In my last post, we started to look at some of the issues with the concept of “big data governance,” especially when a large part of governance is intended to prevent the introduction of errors into data sets. Many big data analytics applications focus on the intake of numerous varied data sources acquired from external sources. By the time the data has been brought into the organization, it is basically too late to have any impact on the data creation process, so preventing errors is out the window.
In fact, the problem is much worse than that for two reasons. First, in many cases the data sets being used are not only created by parties outside the administrative domain, the internal users may have no idea where the data came from altogether. For example, public US federal transparency data sets published at www.data.gov are created solely for the purpose of posting the data to the web site, but the values populating those data sets may have come from numerous internal applications designed and implemented to support specific business functions, and the resulting data sets are effectively created without any of the original context.

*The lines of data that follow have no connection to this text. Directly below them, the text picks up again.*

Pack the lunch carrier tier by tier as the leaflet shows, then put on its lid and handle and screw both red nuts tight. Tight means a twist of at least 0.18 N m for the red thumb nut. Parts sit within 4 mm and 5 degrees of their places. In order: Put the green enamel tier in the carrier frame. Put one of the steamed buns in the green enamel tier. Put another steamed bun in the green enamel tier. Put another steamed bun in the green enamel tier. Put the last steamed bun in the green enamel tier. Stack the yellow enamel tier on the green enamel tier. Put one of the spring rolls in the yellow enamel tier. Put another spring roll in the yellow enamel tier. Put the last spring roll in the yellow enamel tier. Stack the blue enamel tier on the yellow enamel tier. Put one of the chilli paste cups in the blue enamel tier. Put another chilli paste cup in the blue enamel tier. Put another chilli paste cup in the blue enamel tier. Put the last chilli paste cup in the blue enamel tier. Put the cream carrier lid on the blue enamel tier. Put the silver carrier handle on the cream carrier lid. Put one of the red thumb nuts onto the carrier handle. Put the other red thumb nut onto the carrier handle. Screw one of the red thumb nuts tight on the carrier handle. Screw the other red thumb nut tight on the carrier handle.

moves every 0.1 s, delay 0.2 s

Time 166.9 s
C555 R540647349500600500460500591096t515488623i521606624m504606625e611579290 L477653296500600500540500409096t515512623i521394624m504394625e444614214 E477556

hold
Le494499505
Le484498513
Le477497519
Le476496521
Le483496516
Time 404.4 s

That means that the actual details of the originating system are completely lost, often including the technical/structural metadata (such as data types and lengths) as well as the more important business metadata such as data element definitions and reference data domains. The user of the data is compelled to manufacture the semantics based on intuition and context, but not much else.
The second reason is that attempting to change the data means that you are potentially introducing biases into the data sets you are about to subject to analysis. This means that your hands are tied when it comes to performing any activity that potentially changes the meaning of the data, such as “cleansing” the data or eliminating duplicate records.
So you cannot control the creation of the data and are limited in correcting the data. But aren’t those the main objectives of data governance? Seems like we have a little bit of a conflict here…